A recent survey by Local Government New Zealand revealed
that 31 per cent of people didn’t bother voting because they didn’t know enough
about the candidates. Another 24 per cent intended to vote but forgot to, and
14 per cent were too busy. But only 14 per cent were genuinely not interested.
The low participation rate is hard to explain when you
consider the profound impact local government has on our daily lives: the
streets we drive on, the sewage plants that treat our waste, the hospitals we
go to when we have an accident, the water we drink, the disposal of the rubbish
we create, the sports grounds we play on, the libraries that issue our books
and the hygiene standards of the restaurants and takeaway bars we patronise.
LGNZ chief executive Malcolm Alexander put an interesting
spin on the elections last week when he pointed out that local government controls
$120 billion worth of assets and spends $8 billion annually. If you were a
shareholder in a company that size, he said, you’d surely want a say in who ran
it.
In many respects, local government has a more direct influence
on our quality of life than legislation passed by Parliament.
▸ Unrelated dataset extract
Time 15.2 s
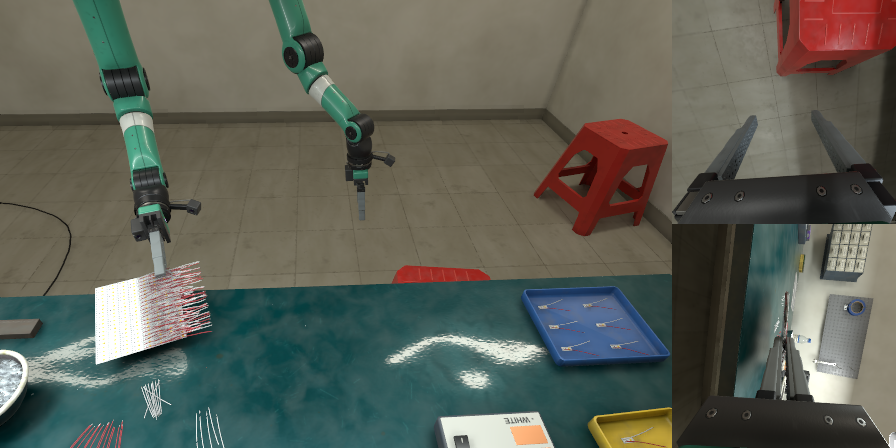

Yet a general
election generates infinitely greater interest and excitement than the local
government polls.
And it goes without saying that Parliament attracts a
different type of candidate. National politics has an aura of glamour and power
– words not normally associated with local government. The money’s better, too.
Yet there’s never a shortage of candidates for local office.
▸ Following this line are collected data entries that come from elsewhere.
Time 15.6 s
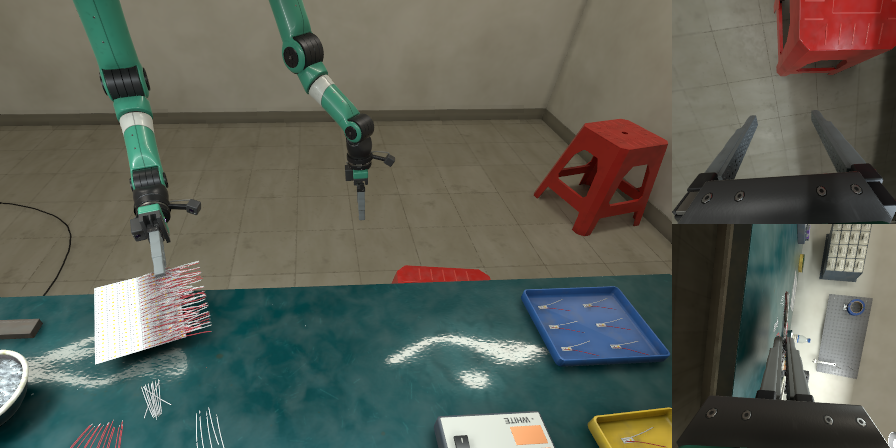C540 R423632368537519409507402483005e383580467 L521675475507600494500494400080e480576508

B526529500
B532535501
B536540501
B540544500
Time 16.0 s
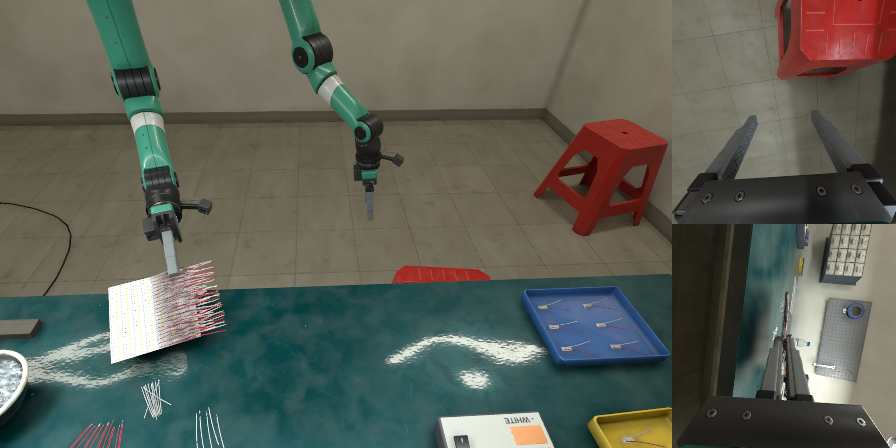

For reasons that are not immediately apparent, it seems to appeal to a
particular personality type. And I suppose the rest of us should be grateful,
because someone has to do it.
All of which brings me back to those oddballs,
mischief-makers and egotists.
Inevitably, some of them will get elected. And once in
office, they can be hard to dislodge. They will attract publicity. Their names
will become known.
And three years down the track, when people vote again, they
may get re-elected simply because people recognise their names.
That’s one of the hazards of local government. We just have
to hope that the sensible, conscientious councillors will outnumber those who
are in it for self-aggrandisement or to pursue their own weird agendas.
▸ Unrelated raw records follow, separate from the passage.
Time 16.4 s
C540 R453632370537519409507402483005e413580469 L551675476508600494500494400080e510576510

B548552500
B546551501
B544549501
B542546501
"Yet there’s never a shortage of candidates for local office."
ReplyDeleteHere in Eastbourne the election papers contained no candidates for community board because nobody put their hands up. The existing board has been rolled over.
Listening to a lengthy session on talkback about the low turn-out I concluded that for many people none participation is a protest vote. My own Dad is refusing to vote and that's very uncharacteristic. He doesn't like the incumbents but doesn't see any better replacements. I sent off my papers without a tick for Mayor, not even subscribing to the 'lesser of two evils'. There was one person I promised to vote for and had to honour that. And I managed to find a couple of others who mildly appealed.
I any case, like central govt politicians, the influence they can exert over bureaucracy is limited.
Our district council usually doesn't have a vote in this ward as the councillors usually seem to jack it up amongst themselves as to who will stand. This election however there are 5 candidates for 4 positions and they all wrote a section in the booklet that came out. None has any apparent policies-they just say where they live and that they are nice people(which I am sure is true...)and that's it. No meetings have been held anywhere that I can detect-I have searched the local papers but nothing. I threw the papers in the rubbish and so not voting is m=y protest vote. We pay rates but living in the country get no services at all. When i asked the mayor why we paid such high rates and got no services he said that for the rates we got democracy!